Una serie di acquerelli astratti, opere di Odoardi, sono stati utilizzati durante le riprese e poi nella fase di montaggio e di scrittura delle musiche non come story board ma come effettiva partitura visiva di un film senza copione e aleatorio sull’errare, nel doppio senso appunto del vagare verso l’ignoto, della mancanza di una meta e dello sbagliare. L’inquadratura a colori, con le pennellate di giallo e blu che si incrociano nell’arancione finale, riassume metaforicamente la bipolarità ricomposta del film. Ma non è arancione pop. E’ l’arancio di Guantanamo e dei salvagenti incollati in scultura gigante da Ai Wei Wei. 
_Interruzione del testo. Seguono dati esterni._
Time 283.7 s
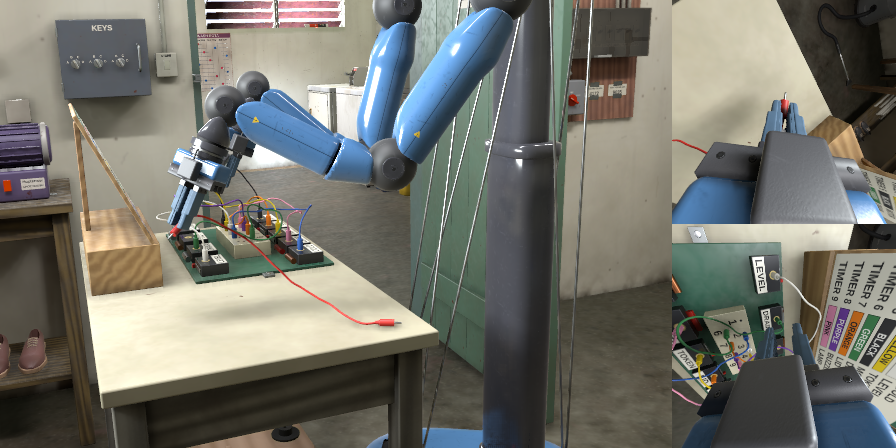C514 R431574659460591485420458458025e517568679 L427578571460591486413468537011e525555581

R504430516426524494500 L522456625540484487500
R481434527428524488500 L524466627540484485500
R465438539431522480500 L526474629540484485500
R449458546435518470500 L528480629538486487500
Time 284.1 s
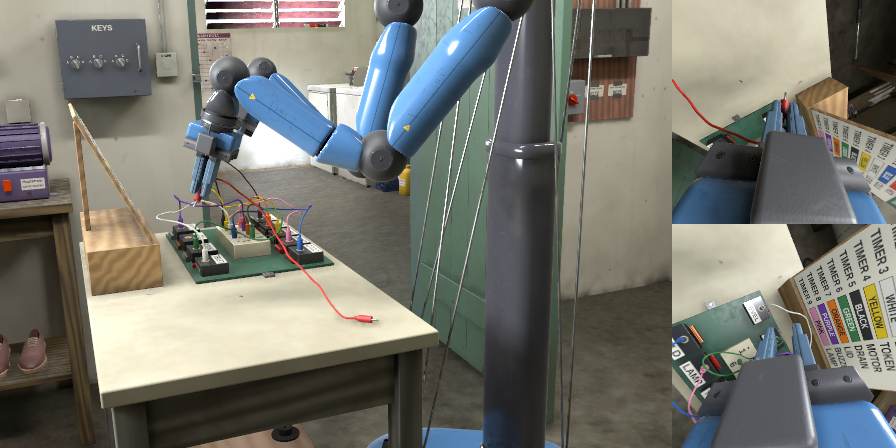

a un metro di distanza.... 
“Il di/segno del Cinema” era il titolo di una mostra cagliaritana che ha esposto nel 2016 anche gli acquerelli realizzati per Mancanza-Purgatorio dalla mano calda di Odoardi. Più che di/segno, però, si potrebbe parlare di im/segno. Il mondo nel quale ci conduce questa volta Odoardi, come un Virgilio neanche troppo silenzioso dietro la cinepresa, nella sua trilogia dantesca, dopo la prima parte del trittico, Mancanza-Inferno (2014, 70’, colori), un oratorio terragno ambientato a L’Aquila tra le macerie del centro storico e tra i terremotati seguito da questo dittico acquatico Mancanza-Purgatorio e dal prossimo venturo, presumibilmente incandescente e luminoso Mancanza-Paradiso, è completamente “disarmonico”, “stonato” e “fuori fuoco” rispetto al flusso emozionale omologato delle immagini di genere o d’autore. In Mancanza-Purgatorio l’angelo benjaminiano scaraventato da un vento incontrollabile verso il futuro, ma con gli occhi fissi sulle distruzioni catastrofiche del passato di Mancanza-Inferno, si fa notare qui per la sua inquietante mancanza di intenzionalità. Del resto anche in Klee. 
Angelique Cavallari, protagonista di "Mancanza-Purgatorio"
Ma cos’è la nota nel cinema, l’im-segno, direbbe Pasolini, se non l’intenzionalità, che viene rivendicata dall’attore o dal documentarista, come centro magnetico delle sue azioni, interiori e esteriori? E’ come l’unità minima di comunicazione cinematografica, priva di significato (come il fonema e il morfema in linguistica) se non entra in un circuito combinatorio con altri im-segni. La lingua scritta della realtà ecco che trova la sua doppia articolazione e l’unità minima di seconda articolazione. Il reale è in qualche modo codificabile e diventa quello che i filologi chiamano realtà, ovvero il reale scannerizzabile in unità discrete. C’è un cinema che, come nel gioco del calcio, arriva al morfema, all’azione, al goal, all’happy end, anche tragico, grazie a un collegamento, a una filiera di intenzionalità. In questo film senza im-segno, però, come in Beckett, non si è succubi di un destino ineluttabile. Ma è proprio il campo di verità costruito che coinvolge più intenzionalità possibili in una stessa persona e in uno stesso angelo. Fino alla paralisi. Più finzioni plausibili affollano l’immaginario dello spettatore che, come nell’opera concettuale, sono obbligati al finish creativo. Più i destini possibili. Come i ricordi, per Beckett: “Che disastro, i ricordi… non bisogna pensare a certe cose che ci stanno a cuore… anzi bisogna pensarci giusto un po’, tutti i giorni e parecchie volte al giorno, fino a che non li ricoprano un inesorabile strato di melma”. 


(1) Anche grazie ai pirati somali la nave merci sta diventando una protagonista dell’immaginario contemporaneo, e non pensiamo solo a Captain Philips di Paul Greengrass (2013), ma a Cargo (2006) di Clive Gordon; al fantascientifico Cargo spaziale (2009) di Ivan Engler e Ralph Etter; Cargo (2011) di Yan Vizinberg; Life of Pi (2012) di Ang Lee; La resa dei conti ovvero Precious Cargo (2016) di Max Adams; Cargo (2017) di Kareen Mortimer e a una serie di documentari di profondità sulla centralità della comunicazione via mare e delle rotte commerciali atlantiche e mediterranee (Interporto, 2009, di Marco Santarelli).